What began in 2018 as a project for a master’s thesis at the Weißensee Academy of Art in Berlin is currently supported by Re-FREAM, part of the STARTS (Science + Technology + Arts) initiative under the European Commission’s Horizon 2020 research and innovation programme.
“New Blue explores new pathways in circular economy, aesthetics and production. Denim is a ubiquitous material which is loved and used by many. It is also a significant source of waste. The challenge as we see it is to find a way to recirculate old worn out jeans and left over fibers within the system.”
Denim was always considered a particularly durable material – until it lost its integrity due to increasing globalisation and rapid consumption. With New Blue, the new circular denim, material and product designer Tim van der Loo and techno-anthropologist Sandra Nicoline Nielsen want to change that.

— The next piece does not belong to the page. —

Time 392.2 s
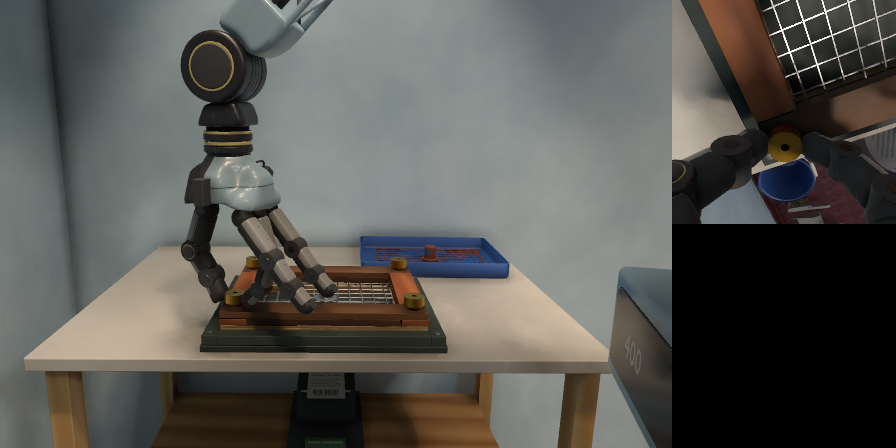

In their process, jeans as raw material are cut into small fibres and then bonded to form a fleece. Using a new technology using digitally assisted industrial embroidery, the pattern is made directly on the fleece. Through a unique technique, the areas defined by the embroidery remain intact when the fleece is washed, while the non-embroidered parts of the fleece dissolve on contact with water and can eventually be reused as raw material. In this way, New Blue makes circular and waste-free production of denim a reality.